Other key suggestions for improving the framework statement
Along with the two suggestions we mentioned in Part 6 of this series, Narayana Kocherlakota also dropped in two additional suggestions for improving the FOMC framework statement:
- The FOMC should consider articulating a benchmark two-year time horizon for returning inflation to the 2% goal, as monetary policy is generally thought to affect inflation with about a two-year lag. This move would lead the FOMC to pursue its inflation target with even more alacrity.
- The FOMC should consider targeting the price level, as opposed to the inflation rate, as a goal. Kocherlakota rests his case on the fact that the benefits of price level targeting outweigh those of inflation targeting.

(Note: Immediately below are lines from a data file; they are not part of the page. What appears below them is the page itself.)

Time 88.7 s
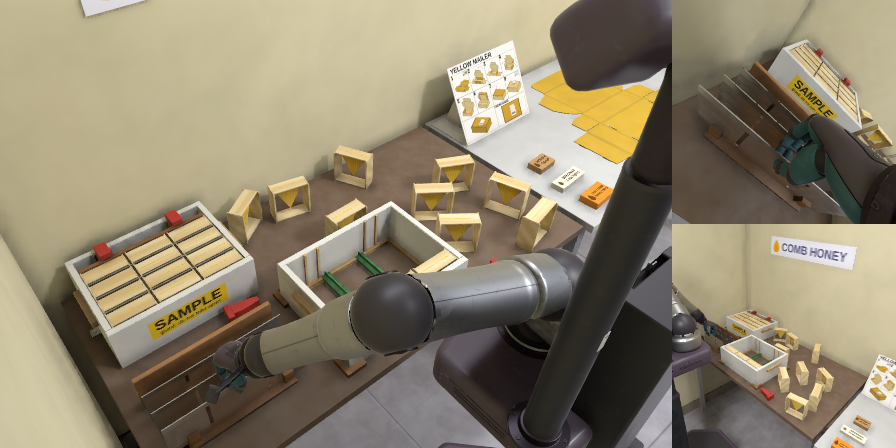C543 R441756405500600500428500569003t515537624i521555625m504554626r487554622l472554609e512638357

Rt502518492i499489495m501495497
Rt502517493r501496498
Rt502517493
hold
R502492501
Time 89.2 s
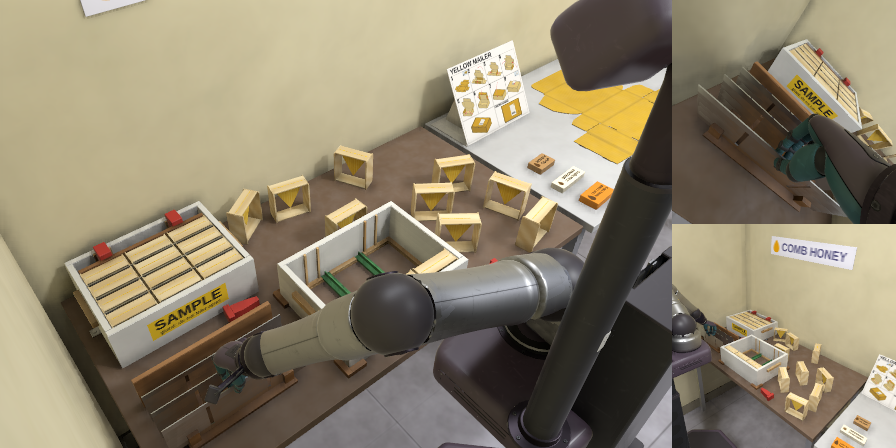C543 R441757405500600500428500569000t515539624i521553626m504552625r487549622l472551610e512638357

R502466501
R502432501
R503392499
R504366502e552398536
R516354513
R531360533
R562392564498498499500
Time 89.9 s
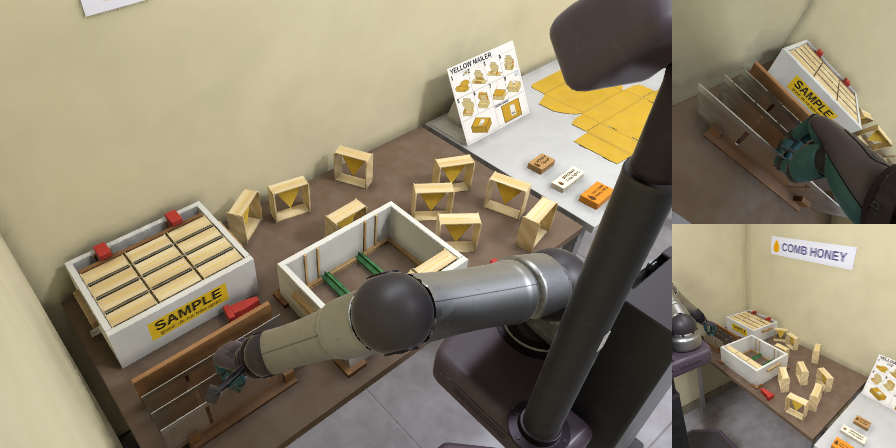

Price level targeting versus inflation level targeting
In the present-day U.S., the economy has been hit by a large negative shock to aggregate demand, and nominal interest rates have been zero lower bound in an attempt to stimulate the economy back to full capacity.

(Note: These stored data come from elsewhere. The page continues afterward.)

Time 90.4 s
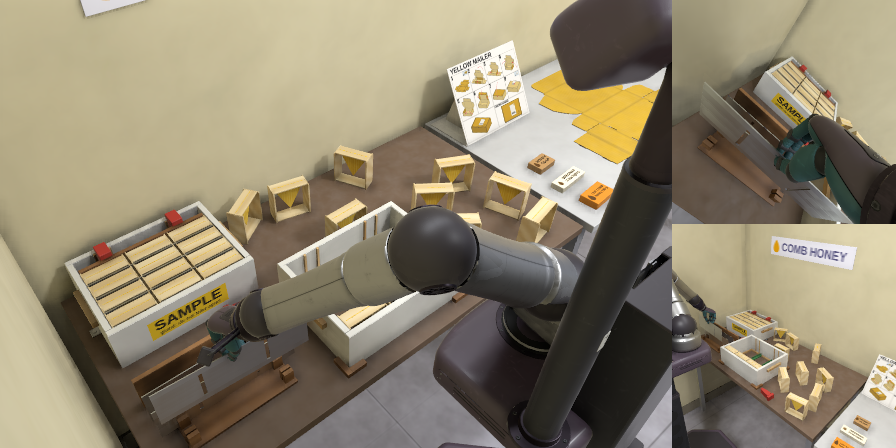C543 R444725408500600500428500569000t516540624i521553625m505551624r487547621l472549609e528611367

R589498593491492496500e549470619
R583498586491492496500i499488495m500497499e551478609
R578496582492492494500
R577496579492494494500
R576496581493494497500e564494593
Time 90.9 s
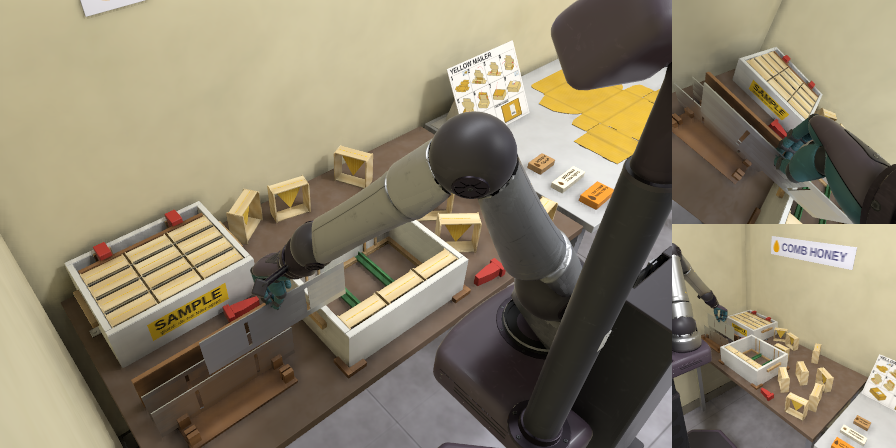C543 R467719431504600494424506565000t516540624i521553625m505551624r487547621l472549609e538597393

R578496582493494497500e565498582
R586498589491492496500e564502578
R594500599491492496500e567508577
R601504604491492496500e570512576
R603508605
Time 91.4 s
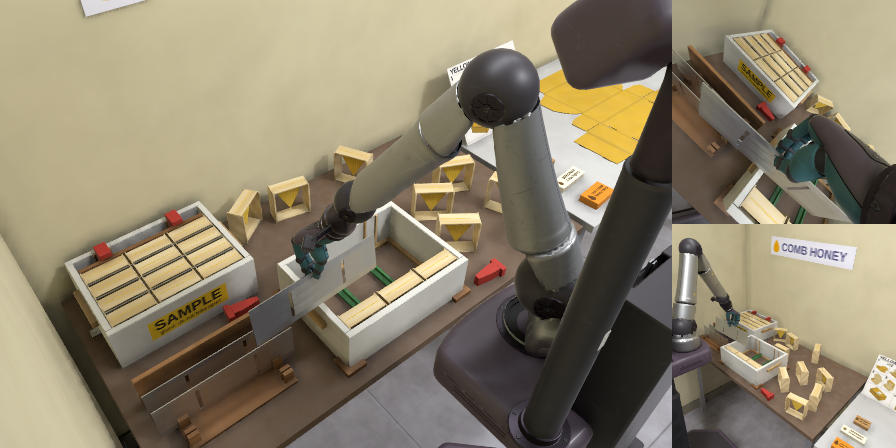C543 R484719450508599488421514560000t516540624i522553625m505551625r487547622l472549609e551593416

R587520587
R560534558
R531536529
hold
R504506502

Under inflation targeting, inflation expectations remain anchored at 2%—or even lower for households and firms that understand the importance of monetary policy. This raises the real interest rate (nominal interest rate minus inflation expectations), pushing aggregate demand even further town.
On the other hand, in a price targeting scenario, after the demand shock has hit and inflation is below 2%, a credible price level target would create the expectation of future inflation of more than 2%. In turn, this expectation would lower real interest rates today and provide necessary stimulus to aggregate demand and upward pressure on prices.
The Fed’s communication has evolved
Over the hundred years of its existence, the Federal Reserve has evolved greatly with respect to its public communications. Fed Chair Janet Yellen remarked at the recent FOMC meeting held on September 16–17, “I think the committee would like to feel that it has successfully begun the normalization process and that we are successfully communicating with markets about how that process will be playing out over time.”
The monetary policy decisions made at these FOMC meetings affect fixed income (TLT) and stock (SPY) markets. Fixed income markets include Treasuries (IEF), high-yield (HYG)(JNK) and investment-grade debt, and mortgage-backed securities.